So what if my pajamas and items from my make up case and toiletry bag had to made two trips through the airport security scanners in Kansas City.  And so what if the rental car agent didn’t know if the freeway to Nebraska City had re-opened after being flooded a couple of weeks ago. And who cares that it takes a full day to arrive and a full day to return home after visiting our three grandchildren. After all, we are grandparents on a mission.  And we’re happy to say, in our visit last weekend – our mission was accomplished, till the next time.
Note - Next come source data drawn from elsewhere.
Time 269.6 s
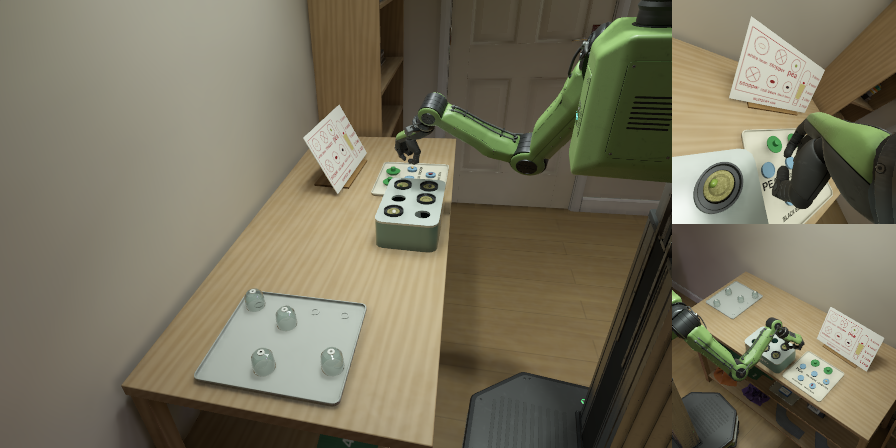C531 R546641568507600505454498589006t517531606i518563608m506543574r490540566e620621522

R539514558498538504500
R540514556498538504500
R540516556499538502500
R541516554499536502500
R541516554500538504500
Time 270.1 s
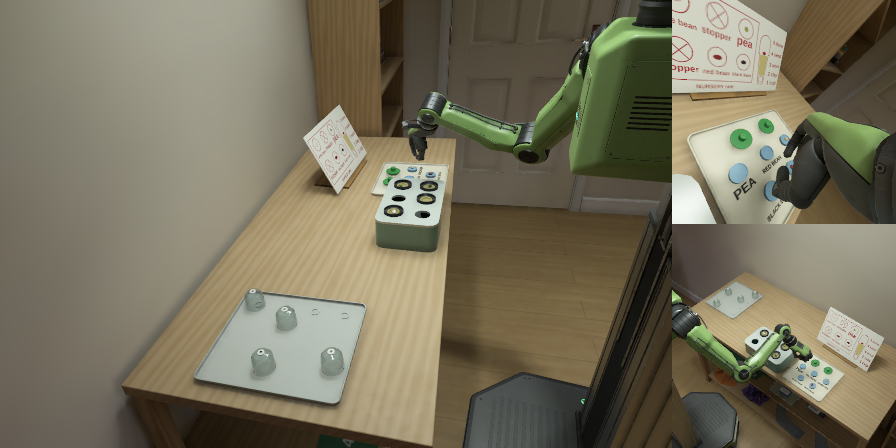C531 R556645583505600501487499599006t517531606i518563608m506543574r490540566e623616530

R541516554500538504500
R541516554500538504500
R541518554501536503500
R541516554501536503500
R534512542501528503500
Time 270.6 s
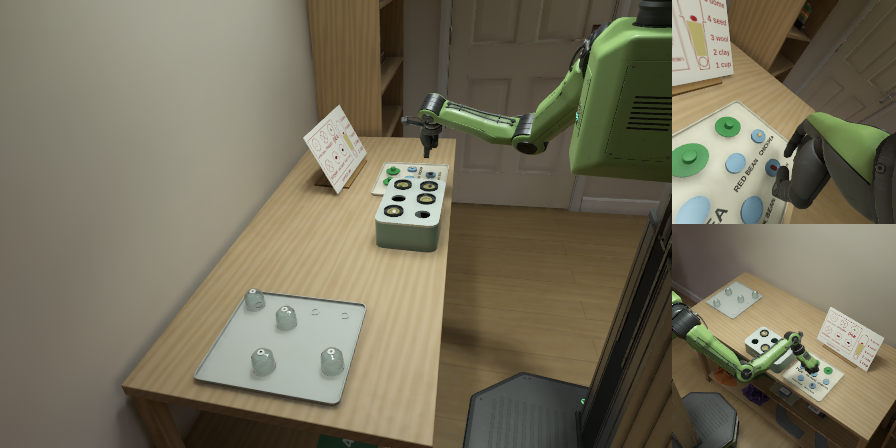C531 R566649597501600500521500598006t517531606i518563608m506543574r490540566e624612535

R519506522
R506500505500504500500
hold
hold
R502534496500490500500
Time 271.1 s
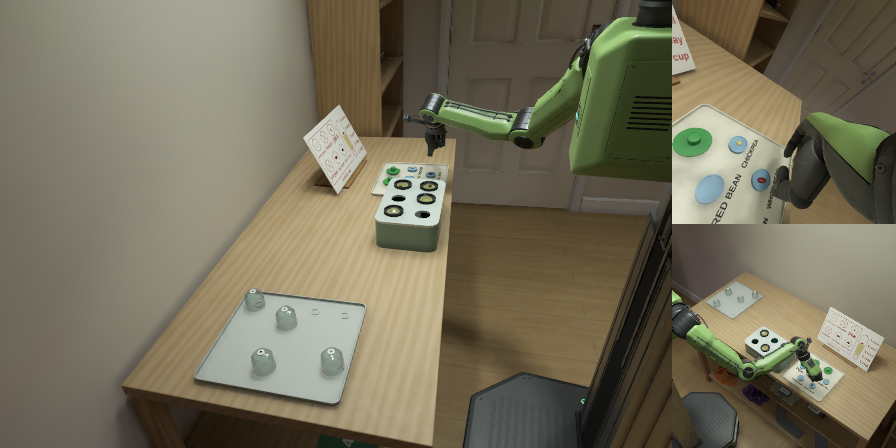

It’s been seven years since our daughter, Corinne, died of breast cancer and left three children for her husband, Bill, to raise alone.  We, her mother and step-dad, the grandparents on her side of the family, have extended offers to help our son-in- law but he assets that he does not need our help. So since we need to feel useful we have given ourselves an assignment, one that only we can fulfill– to help our daughter’s children stay connected to her.

We’ve always lived a long day’s drive, or at least one plane ride away from this family, but now it takes two planes and a three hour rental car ride from Kansas City to visit them. But for grandparents with a mission, these are just small inconveniences.  During last weekend’s visit we were able to accomplish some of the more traditional grandparent things, as well as some things our daughter would do herself if she were here:

– Cheering for our grandson and his father on senior night at the high school football game. And we were the first, (perhaps the only people), to ask for an autograph on our grandson’s official football player portrait.

-Photographing our granddaughter and her girl friend’s French braiding lesson and posting it on facebook.

-Holding a discussion with our granddaughter and her girl friend about “boyfriend troubles” where we were able to tell the story of what our daughter did when she was a young teenager and a boyfriend broke up with her. The girls especially liked the part where the boy wanted to get back with her and she told him, “Sorry, you had your change. You don’t get another one.”

-Shopping with the three teenagers to get a late Father’s Day (or early Christmas present) for their Dad.

-Taking our eldest grandson to the Lincoln Foundation to help him understand about the memorial fund we started on behalf of our daughter, a fund he and his siblings will be taking over once they are old enough.